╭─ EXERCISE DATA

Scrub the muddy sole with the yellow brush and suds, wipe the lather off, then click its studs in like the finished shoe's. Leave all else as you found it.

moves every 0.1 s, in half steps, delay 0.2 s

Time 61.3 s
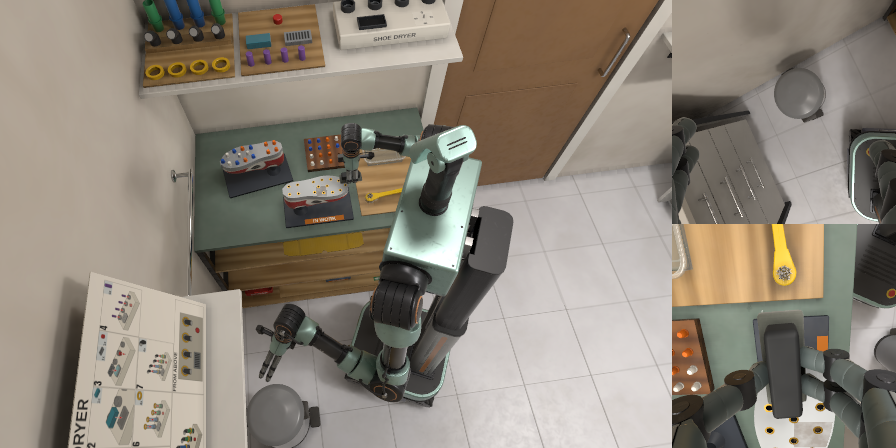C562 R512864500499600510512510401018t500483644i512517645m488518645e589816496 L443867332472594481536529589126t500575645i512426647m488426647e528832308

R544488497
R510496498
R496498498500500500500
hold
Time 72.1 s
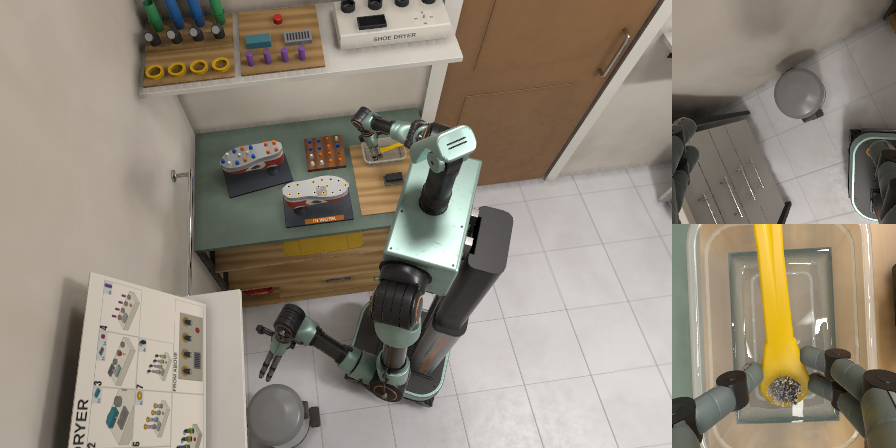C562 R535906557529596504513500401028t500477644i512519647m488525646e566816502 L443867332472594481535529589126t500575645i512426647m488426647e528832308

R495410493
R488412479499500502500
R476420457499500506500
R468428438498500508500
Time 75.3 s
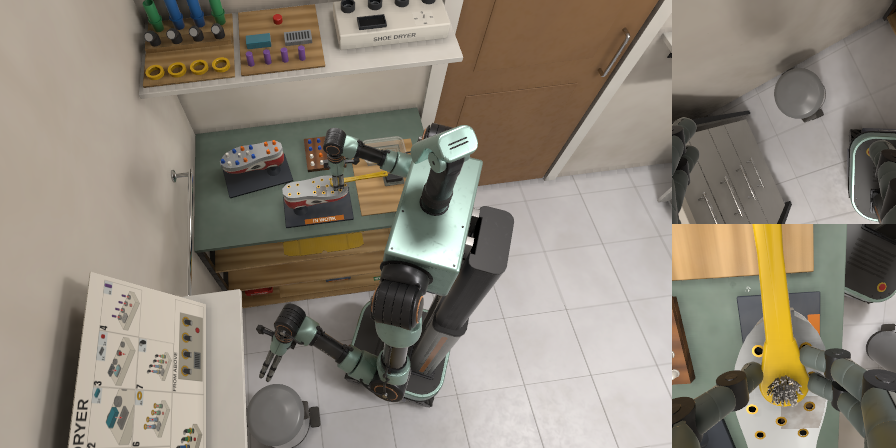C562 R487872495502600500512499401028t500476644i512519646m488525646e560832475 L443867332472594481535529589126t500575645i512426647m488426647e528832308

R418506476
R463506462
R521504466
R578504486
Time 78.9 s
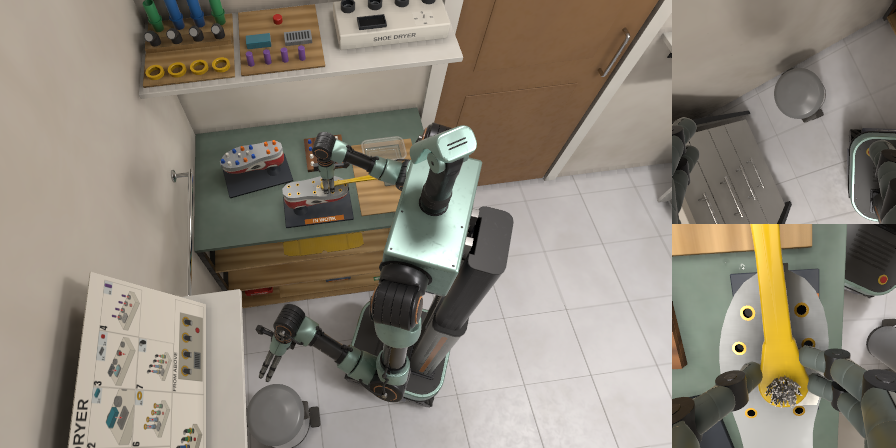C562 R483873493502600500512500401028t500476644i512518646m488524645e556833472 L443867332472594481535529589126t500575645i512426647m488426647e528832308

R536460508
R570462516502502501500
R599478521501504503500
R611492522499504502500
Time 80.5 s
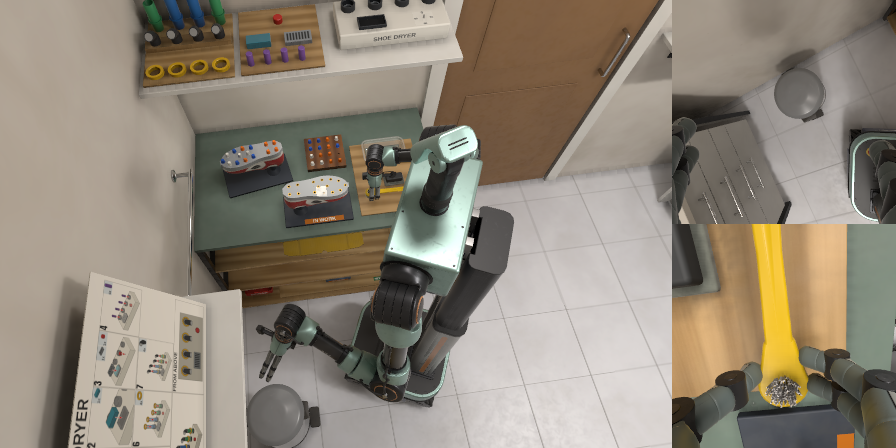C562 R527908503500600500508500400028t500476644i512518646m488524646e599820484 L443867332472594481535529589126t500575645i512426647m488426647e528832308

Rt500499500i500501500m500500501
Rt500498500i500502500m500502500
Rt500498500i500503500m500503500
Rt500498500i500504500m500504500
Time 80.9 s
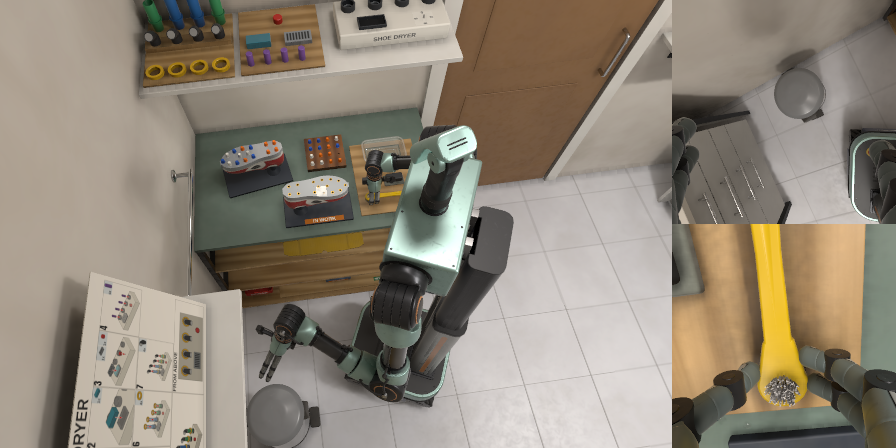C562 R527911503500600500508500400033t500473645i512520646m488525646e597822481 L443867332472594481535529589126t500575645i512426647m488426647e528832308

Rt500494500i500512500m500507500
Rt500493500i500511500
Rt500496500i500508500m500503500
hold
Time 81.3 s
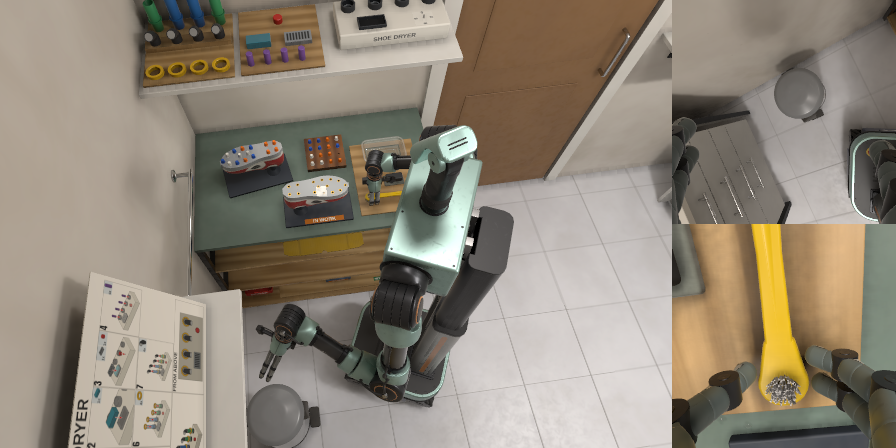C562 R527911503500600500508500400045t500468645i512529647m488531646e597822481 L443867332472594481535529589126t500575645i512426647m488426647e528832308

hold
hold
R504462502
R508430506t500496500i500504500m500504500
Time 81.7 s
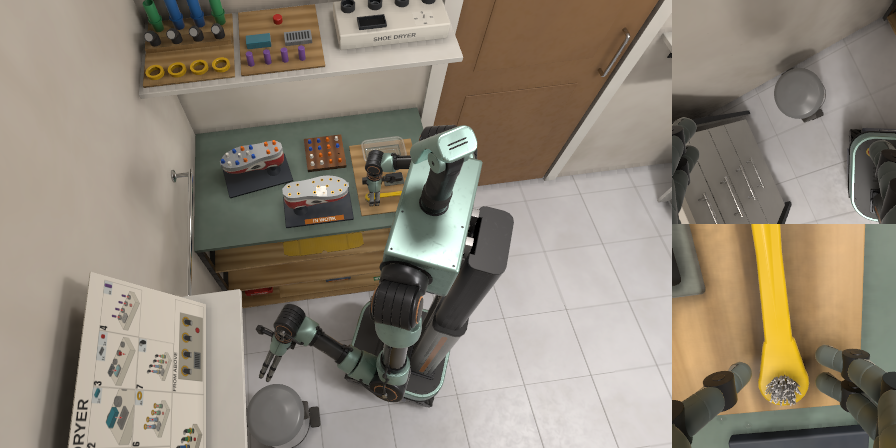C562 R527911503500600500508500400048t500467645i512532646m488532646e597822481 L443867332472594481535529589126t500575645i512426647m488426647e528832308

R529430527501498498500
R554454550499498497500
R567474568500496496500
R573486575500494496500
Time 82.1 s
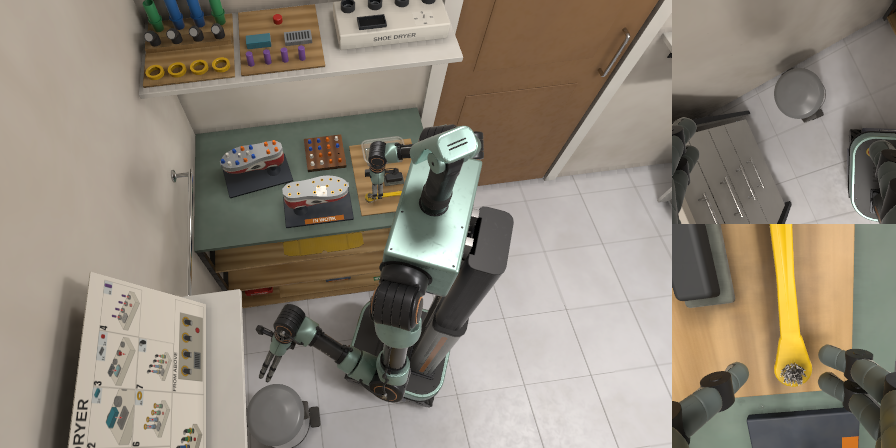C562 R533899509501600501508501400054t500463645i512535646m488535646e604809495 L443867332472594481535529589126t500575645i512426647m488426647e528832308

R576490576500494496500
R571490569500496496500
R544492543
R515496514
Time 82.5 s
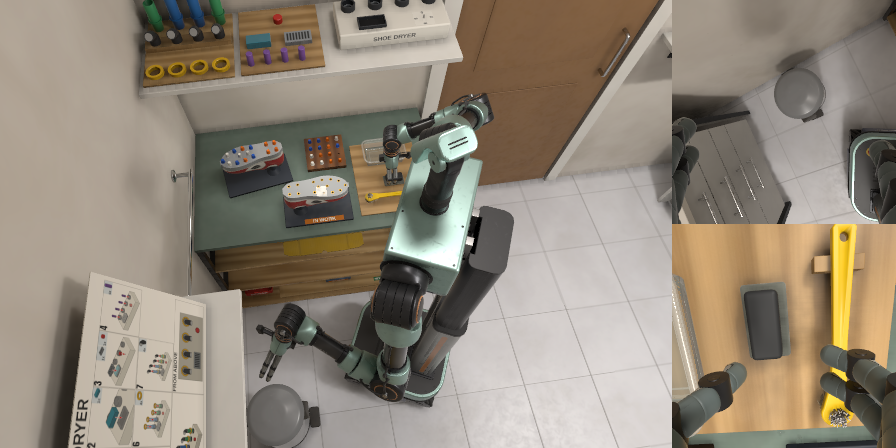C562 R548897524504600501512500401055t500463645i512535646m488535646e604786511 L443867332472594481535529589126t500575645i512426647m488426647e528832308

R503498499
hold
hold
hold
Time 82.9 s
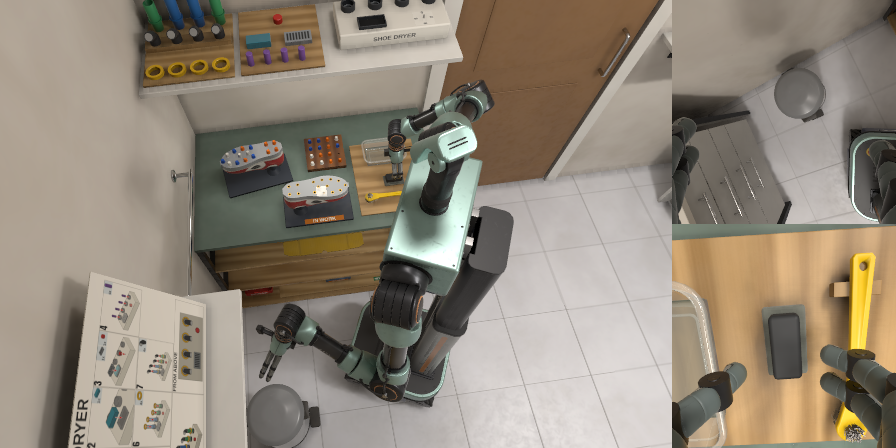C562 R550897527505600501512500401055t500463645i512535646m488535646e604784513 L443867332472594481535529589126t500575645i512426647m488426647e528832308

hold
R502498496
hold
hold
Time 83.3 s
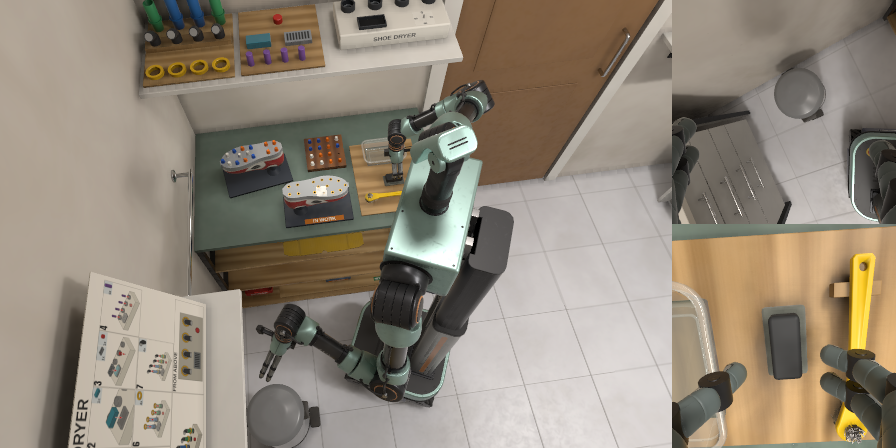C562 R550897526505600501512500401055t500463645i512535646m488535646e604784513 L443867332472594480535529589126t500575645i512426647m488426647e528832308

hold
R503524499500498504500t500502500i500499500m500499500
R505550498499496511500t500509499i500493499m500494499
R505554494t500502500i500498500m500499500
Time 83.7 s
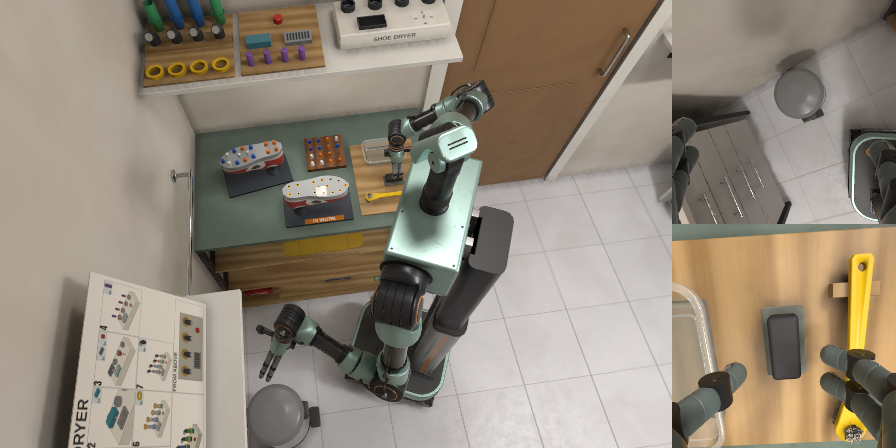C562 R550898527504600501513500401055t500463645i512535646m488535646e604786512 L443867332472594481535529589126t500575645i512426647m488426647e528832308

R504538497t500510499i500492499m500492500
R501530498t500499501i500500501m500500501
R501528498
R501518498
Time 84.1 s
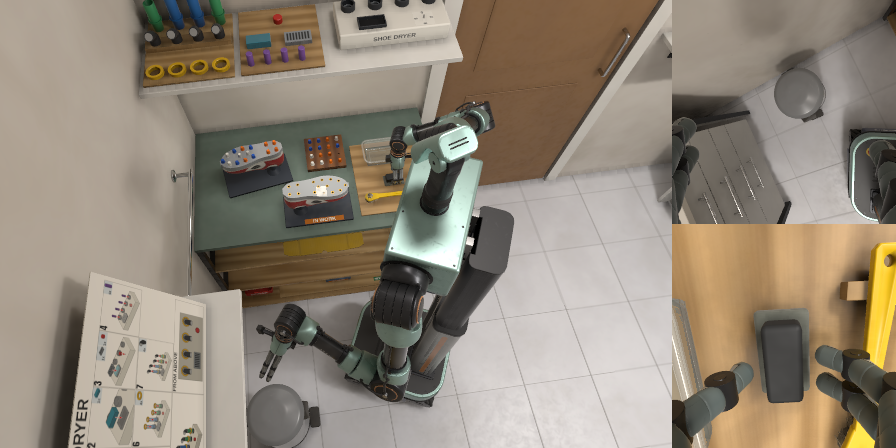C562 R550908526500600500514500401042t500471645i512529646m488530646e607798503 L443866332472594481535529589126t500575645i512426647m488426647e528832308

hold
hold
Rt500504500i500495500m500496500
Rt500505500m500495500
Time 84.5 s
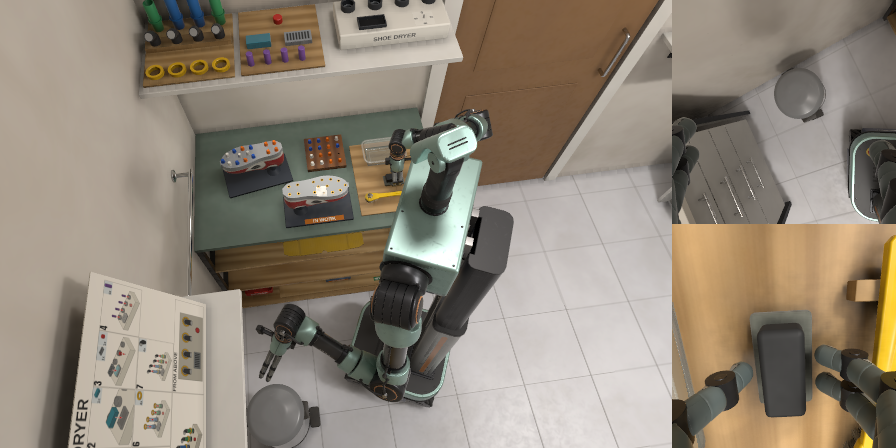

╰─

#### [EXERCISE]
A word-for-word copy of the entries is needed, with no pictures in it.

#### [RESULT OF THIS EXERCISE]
Scrub the muddy sole with the yellow brush and suds, wipe the lather off, then click its studs in like the finished shoe's. Leave all else as you found it.

moves every 0.1 s, in half steps, delay 0.2 s

Time 61.3 s
C562 R512864500499600510512510401018t500483644i512517645m488518645e589816496 L443867332472594481536529589126t500575645i512426647m488426647e528832308

R544488497
R510496498
R496498498500500500500
hold
Time 72.1 s
C562 R535906557529596504513500401028t500477644i512519647m488525646e566816502 L443867332472594481535529589126t500575645i512426647m488426647e528832308

R495410493
R488412479499500502500
R476420457499500506500
R468428438498500508500
Time 75.3 s
C562 R487872495502600500512499401028t500476644i512519646m488525646e560832475 L443867332472594481535529589126t500575645i512426647m488426647e528832308

R418506476
R463506462
R521504466
R578504486
Time 78.9 s
C562 R483873493502600500512500401028t500476644i512518646m488524645e556833472 L443867332472594481535529589126t500575645i512426647m488426647e528832308

R536460508
R570462516502502501500
R599478521501504503500
R611492522499504502500
Time 80.5 s
C562 R527908503500600500508500400028t500476644i512518646m488524646e599820484 L443867332472594481535529589126t500575645i512426647m488426647e528832308

Rt500499500i500501500m500500501
Rt500498500i500502500m500502500
Rt500498500i500503500m500503500
Rt500498500i500504500m500504500
Time 80.9 s
C562 R527911503500600500508500400033t500473645i512520646m488525646e597822481 L443867332472594481535529589126t500575645i512426647m488426647e528832308

Rt500494500i500512500m500507500
Rt500493500i500511500
Rt500496500i500508500m500503500
hold
Time 81.3 s
C562 R527911503500600500508500400045t500468645i512529647m488531646e597822481 L443867332472594481535529589126t500575645i512426647m488426647e528832308

hold
hold
R504462502
R508430506t500496500i500504500m500504500
Time 81.7 s
C562 R527911503500600500508500400048t500467645i512532646m488532646e597822481 L443867332472594481535529589126t500575645i512426647m488426647e528832308

R529430527501498498500
R554454550499498497500
R567474568500496496500
R573486575500494496500
Time 82.1 s
C562 R533899509501600501508501400054t500463645i512535646m488535646e604809495 L443867332472594481535529589126t500575645i512426647m488426647e528832308

R576490576500494496500
R571490569500496496500
R544492543
R515496514
Time 82.5 s
C562 R548897524504600501512500401055t500463645i512535646m488535646e604786511 L443867332472594481535529589126t500575645i512426647m488426647e528832308

R503498499
hold
hold
hold
Time 82.9 s
C562 R550897527505600501512500401055t500463645i512535646m488535646e604784513 L443867332472594481535529589126t500575645i512426647m488426647e528832308

hold
R502498496
hold
hold
Time 83.3 s
C562 R550897526505600501512500401055t500463645i512535646m488535646e604784513 L443867332472594480535529589126t500575645i512426647m488426647e528832308

hold
R503524499500498504500t500502500i500499500m500499500
R505550498499496511500t500509499i500493499m500494499
R505554494t500502500i500498500m500499500
Time 83.7 s
C562 R550898527504600501513500401055t500463645i512535646m488535646e604786512 L443867332472594481535529589126t500575645i512426647m488426647e528832308

R504538497t500510499i500492499m500492500
R501530498t500499501i500500501m500500501
R501528498
R501518498
Time 84.1 s
C562 R550908526500600500514500401042t500471645i512529646m488530646e607798503 L443866332472594481535529589126t500575645i512426647m488426647e528832308

hold
hold
Rt500504500i500495500m500496500
Rt500505500m500495500
Time 84.5 s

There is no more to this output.